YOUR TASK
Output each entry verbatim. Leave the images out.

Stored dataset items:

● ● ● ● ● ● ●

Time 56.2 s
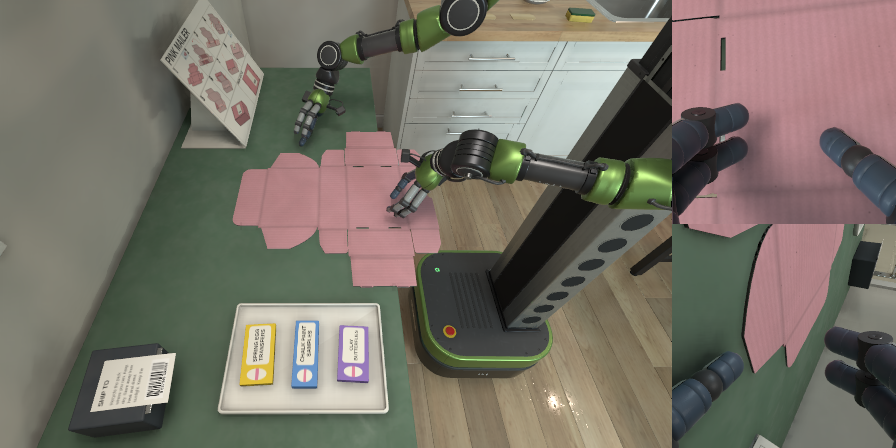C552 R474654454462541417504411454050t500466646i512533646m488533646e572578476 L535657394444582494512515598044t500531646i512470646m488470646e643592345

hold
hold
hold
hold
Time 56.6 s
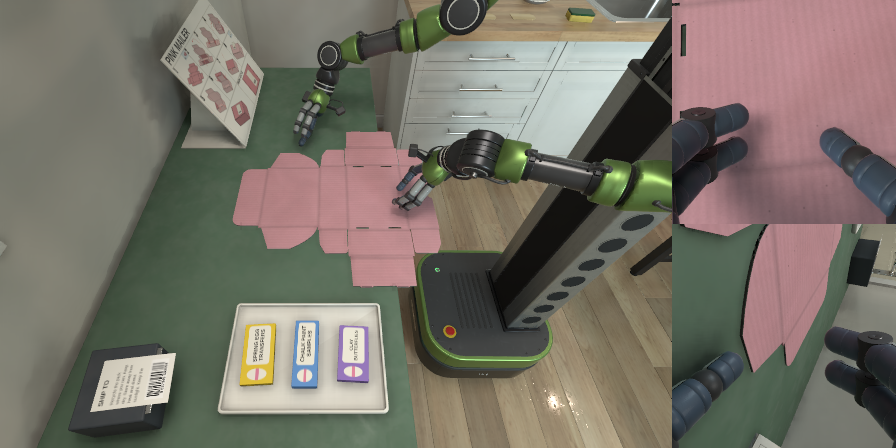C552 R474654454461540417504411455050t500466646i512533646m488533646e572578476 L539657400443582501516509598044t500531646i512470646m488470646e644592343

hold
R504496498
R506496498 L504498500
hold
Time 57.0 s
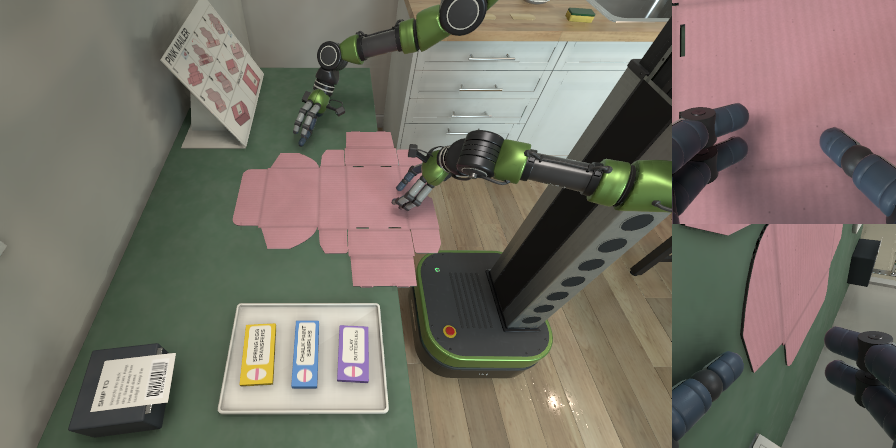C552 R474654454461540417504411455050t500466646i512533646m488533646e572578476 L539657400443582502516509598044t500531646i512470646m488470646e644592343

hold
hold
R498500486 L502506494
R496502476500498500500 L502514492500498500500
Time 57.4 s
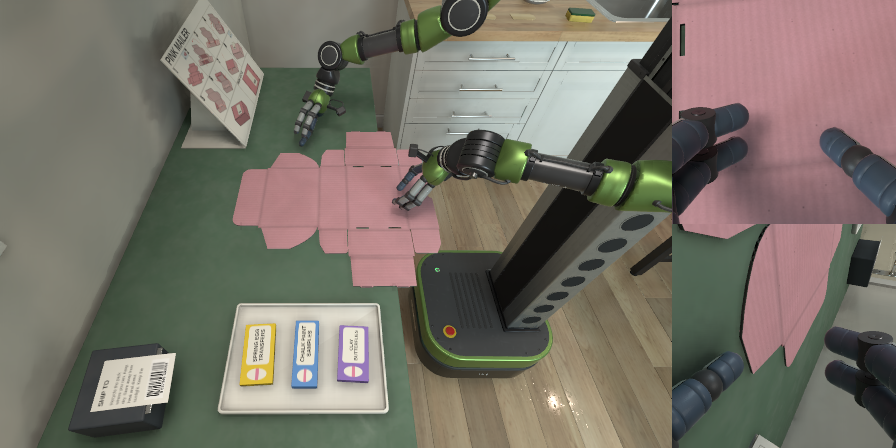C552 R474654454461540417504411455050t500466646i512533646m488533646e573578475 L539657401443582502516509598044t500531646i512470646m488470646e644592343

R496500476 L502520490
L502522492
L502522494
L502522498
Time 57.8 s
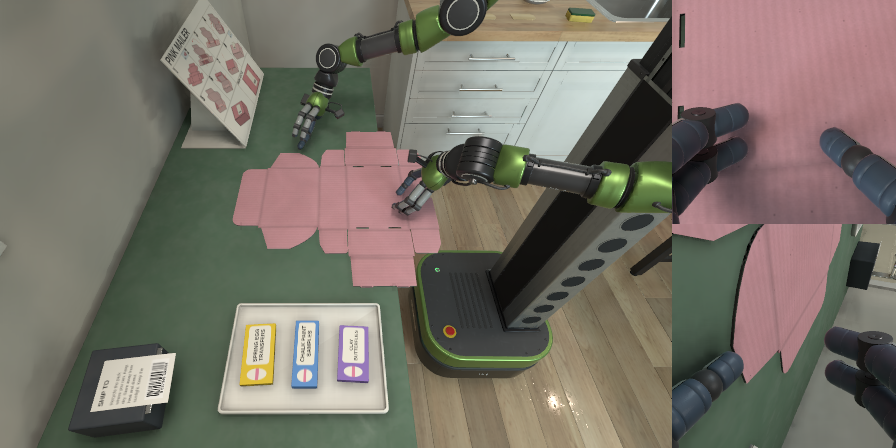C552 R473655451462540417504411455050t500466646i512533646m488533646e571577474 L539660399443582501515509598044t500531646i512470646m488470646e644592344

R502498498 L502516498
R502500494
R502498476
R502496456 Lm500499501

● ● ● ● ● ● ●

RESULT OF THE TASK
Time 56.2 s
C552 R474654454462541417504411454050t500466646i512533646m488533646e572578476 L535657394444582494512515598044t500531646i512470646m488470646e643592345

hold
hold
hold
hold
Time 56.6 s
C552 R474654454461540417504411455050t500466646i512533646m488533646e572578476 L539657400443582501516509598044t500531646i512470646m488470646e644592343

hold
R504496498
R506496498 L504498500
hold
Time 57.0 s
C552 R474654454461540417504411455050t500466646i512533646m488533646e572578476 L539657400443582502516509598044t500531646i512470646m488470646e644592343

hold
hold
R498500486 L502506494
R496502476500498500500 L502514492500498500500
Time 57.4 s
C552 R474654454461540417504411455050t500466646i512533646m488533646e573578475 L539657401443582502516509598044t500531646i512470646m488470646e644592343

R496500476 L502520490
L502522492
L502522494
L502522498
Time 57.8 s
C552 R473655451462540417504411455050t500466646i512533646m488533646e571577474 L539660399443582501515509598044t500531646i512470646m488470646e644592344

R502498498 L502516498
R502500494
R502498476
R502496456 Lm500499501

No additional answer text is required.